Multiple Grade 2 winner Amira’s Prince will stand the 2016 season at Pleasant Acres Stallions in Morriston, Fla., for a fee of $5,000.
Bold Chieftain, a multiple stakes winner and popular runner in Northern California, sired his first winner when the 2-year-old gelding I Came to Party won a one-mile maiden-claiming race at Los Alamitos on Dec. 20 in his fourth start. Bold Chieftain entered stud in 2012 and stands at Victory Rose Thoroughbreds in Vacaville, Calif., for a fee of $3,000.
Maimonides, a $4.6 million yearling purchase by Zayat Stables, will stand the 2016 breeding season at Hand Ride Stables in Dublin, Ohio.
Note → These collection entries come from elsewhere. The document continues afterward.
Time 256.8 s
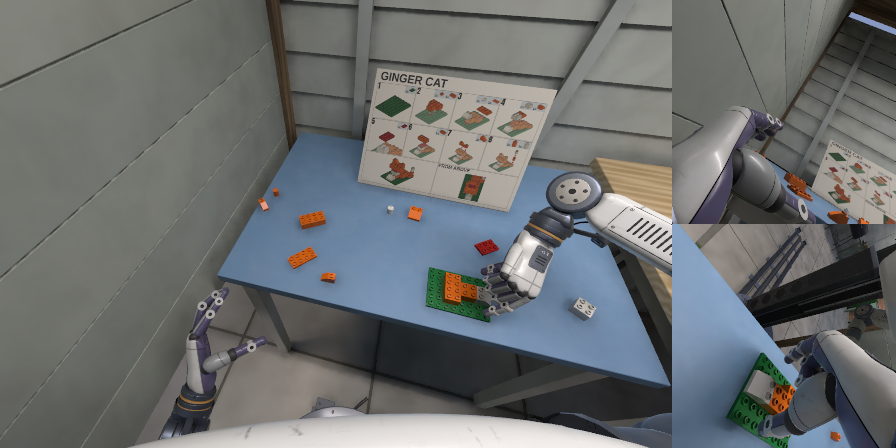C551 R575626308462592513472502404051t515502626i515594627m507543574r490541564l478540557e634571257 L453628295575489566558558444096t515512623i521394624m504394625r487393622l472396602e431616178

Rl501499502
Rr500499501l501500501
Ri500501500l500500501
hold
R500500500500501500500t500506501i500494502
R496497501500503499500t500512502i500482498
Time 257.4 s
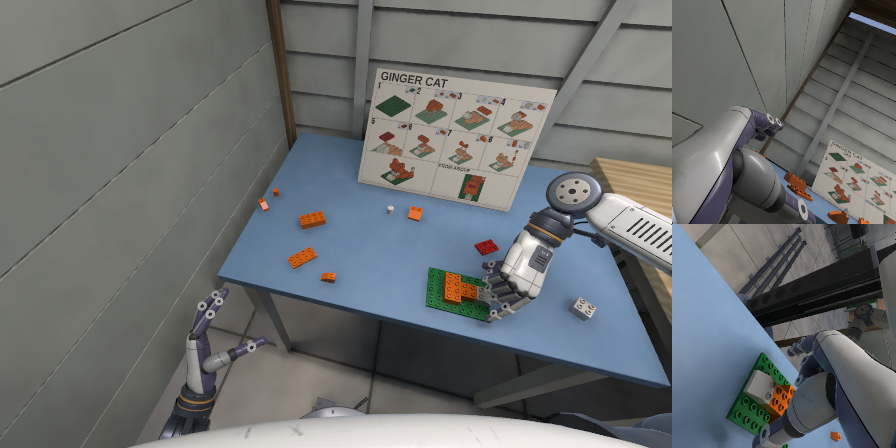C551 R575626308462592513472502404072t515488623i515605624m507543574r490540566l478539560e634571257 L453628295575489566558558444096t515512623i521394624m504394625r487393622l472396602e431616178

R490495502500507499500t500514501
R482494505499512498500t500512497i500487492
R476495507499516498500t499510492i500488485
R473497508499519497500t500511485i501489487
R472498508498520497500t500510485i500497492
By Vindication out of Silvery Swan, by Silver Deputy, he is owned by Zayat Stables and will stand for a fee of $2,500. He stood at WinStar Farm in Kentucky in 2014 for the same fee.
The global racing and breeding operations of Darley and Godolphin, the two entities owned by Sheikh Mohammed bin Rashid Al Maktoum, will merge Jan. 1 and operate under Godolphin thereafter. The two had been operated as separate entities for years. Darley, under which all of Sheikh Mohammed's bloodstock holdings formerly operated, will be used solely as the name of the stallion operation.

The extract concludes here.